Alamon: Political assassination in Southeast Asia

LAST March 19-20, 2016, I was invited to a seminar in Japan that aimed to tackle the urgent and fundamental issues affecting Southeast Asia. Sponsored by the Center for Southeast Asian Studies of the Japanese University, scholars from all over the world congregated to discuss the current and long-standing issues affecting the region.

My panel, convened by Dr. Jafar Suryomenggolo of the Center, tackled the prevalent occurrence of political assassinations in Southeast Asia. The spectre of organized and systematic killings as the presentations of academic scholars from South Korea, Philippines, Indonesia, and Thailand bear out, is a phenomenon that is apparently not exclusive to a single country in the region. Although there are differences in the actors, primary motivations, and contexts, people are being killed for political reasons in each country.

South Korean scholar Jung Bub Mo highlighted two cases of community leaders being killed in relation to the implementation of foreign-assisted development projects or the implementation of alternative models of economic livelihood in the Philippines. I presented the case of the historical marginalization of Mindanao’s indigenous peoples now facing the threat of physical elimination through on-going state-sponsored militarization, displacement, and extrajudicial killings.

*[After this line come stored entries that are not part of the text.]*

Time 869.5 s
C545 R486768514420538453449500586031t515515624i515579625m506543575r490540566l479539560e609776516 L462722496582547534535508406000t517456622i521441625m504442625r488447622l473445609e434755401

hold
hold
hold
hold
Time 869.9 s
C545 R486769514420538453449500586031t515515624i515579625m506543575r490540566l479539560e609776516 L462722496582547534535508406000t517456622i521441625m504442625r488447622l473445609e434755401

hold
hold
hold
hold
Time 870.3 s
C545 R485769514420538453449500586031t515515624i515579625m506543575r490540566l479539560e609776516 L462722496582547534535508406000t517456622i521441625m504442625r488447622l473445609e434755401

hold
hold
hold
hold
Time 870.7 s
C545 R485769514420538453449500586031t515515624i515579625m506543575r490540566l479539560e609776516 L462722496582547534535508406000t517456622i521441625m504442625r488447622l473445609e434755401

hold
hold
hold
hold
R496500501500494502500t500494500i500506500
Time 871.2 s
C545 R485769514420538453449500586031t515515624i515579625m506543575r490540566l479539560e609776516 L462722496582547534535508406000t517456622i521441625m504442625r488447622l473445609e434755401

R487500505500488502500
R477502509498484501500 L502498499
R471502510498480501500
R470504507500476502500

Indonesian scholar Budi Hernawan brought to light the assassination of key personalities of the National Committee of West Papua in recent years revealing the deep social and political fissures that exist between a wide section of Papuans seeking independence and the central government of Indonesia and their formal political structures imposed on the populace. Thai scholar Nuttakorn Vititanon analyzed political killings related to devolution of political power in Thailand.

The cases cited in these studies indicate the problematic nature of democracies in Southeast Asia where, in varying degrees, a culture of impunity exists victimizing specific sectors. Decades after these countries have presented themselves before the world as functioning modern democracies, if you belong to a marginalized group such as the case of the Lumad of Mindanao, or West Papuans; or you resist against harmful development projects, you can easily be neutralized by dominant state-aligned forces. In the case of Thailand, the competition for local power and influence after devolution has led to bloodshed - a phenomenon that is also true for the Philippines.

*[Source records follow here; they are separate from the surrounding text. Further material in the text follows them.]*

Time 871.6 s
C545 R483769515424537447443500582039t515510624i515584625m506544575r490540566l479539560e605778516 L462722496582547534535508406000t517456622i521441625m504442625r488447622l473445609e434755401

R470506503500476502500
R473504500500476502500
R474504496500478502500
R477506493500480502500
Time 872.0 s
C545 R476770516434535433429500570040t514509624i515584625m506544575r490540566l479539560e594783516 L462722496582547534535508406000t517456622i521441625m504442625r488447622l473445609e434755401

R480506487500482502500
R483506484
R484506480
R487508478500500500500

What is it in the Southeast Asian context that could account for the preponderance of political assassinations? Here are some provisionary attempts to make sense of this phenomenon.

There are many similarities between the Philippines and Indonesia. Geographically, they are sprawling archipelagos with numerous ethnolinguistic groups comprising both their body politic. They also suffered through 500 years of colonialism and primitive accumulation under Western powers. The only way for the extraction of raw materials to continue unabated, which was the agenda of the colonial rulers in the region since they reached these shores, was to hold a tight reign over their subjugated people.

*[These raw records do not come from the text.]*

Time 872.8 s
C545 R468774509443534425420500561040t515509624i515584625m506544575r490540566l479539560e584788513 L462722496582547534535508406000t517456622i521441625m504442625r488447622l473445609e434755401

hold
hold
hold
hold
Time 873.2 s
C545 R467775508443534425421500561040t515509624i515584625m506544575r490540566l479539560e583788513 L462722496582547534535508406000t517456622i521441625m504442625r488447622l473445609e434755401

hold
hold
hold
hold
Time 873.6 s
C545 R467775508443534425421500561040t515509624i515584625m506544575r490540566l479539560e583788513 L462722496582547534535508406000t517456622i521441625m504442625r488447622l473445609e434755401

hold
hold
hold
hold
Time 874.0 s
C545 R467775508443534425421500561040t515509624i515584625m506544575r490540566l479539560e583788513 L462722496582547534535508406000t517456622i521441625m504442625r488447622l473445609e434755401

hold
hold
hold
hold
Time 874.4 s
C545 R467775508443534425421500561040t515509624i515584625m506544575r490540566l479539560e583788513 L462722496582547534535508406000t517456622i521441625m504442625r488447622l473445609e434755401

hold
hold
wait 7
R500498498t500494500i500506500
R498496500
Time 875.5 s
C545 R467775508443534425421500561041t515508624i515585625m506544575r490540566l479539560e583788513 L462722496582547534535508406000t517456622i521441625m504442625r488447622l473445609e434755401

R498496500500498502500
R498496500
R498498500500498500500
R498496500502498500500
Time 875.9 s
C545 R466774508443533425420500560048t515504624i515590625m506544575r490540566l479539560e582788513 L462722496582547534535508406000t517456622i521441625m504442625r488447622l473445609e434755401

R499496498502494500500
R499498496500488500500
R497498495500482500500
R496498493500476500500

It has been many years since independence for these two nations and yet in many occasions self-governance has assumed the same tactic under various episodes of strongman rule. You have Sukarno and Suharto in Indonesia and Marcos in the Philippines who left deep and indelible imprints into the functions of the state in these diverse archipelagic populations.

Ever since colonialism and the imposition of the conqueror’s economic agenda to a diverse ethnic population, the impulse has always been to strengthen the footing of the State through its apparatuses whether it be political or the military, in order to arrest the natural inertia toward dispersion of the differentiated body politic in an archipelagic setting.

Both the present-day Philippine and Indonesian states are therefore, in essence, not really different from the colonial rule of their Western conquerors in terms of practice and economic logic since, as Dr. Suryomenggolo pointed out in his introduction to the panel, the practices of primitive accumulation in behalf of neocolonial interests in these two nations have not actually ceased.

Devolution, on the other hand, can be ironically interpreted as another tactic of strengthening the State in Thailand. Funds from the central government are devolved to local political players which set the stage for intense political competition among interested parties. In some cases, the in-fighting for local power awarded by the central government become so extreme that political killings occur.

Korean scholar Jung Bub Mo raised a most important intervention in his presentation by raising the question: who benefits from these killings? Another important question is: what explains the culture of impunity behind political assassinations? Given the foregoing analyses, political assassinations ultimately benefit the necropolitical State, as Budi Hernawan pointed out citing Mbembe. The state’s power and legitimacy are amplified by the deaths of those who resist its political economic agenda.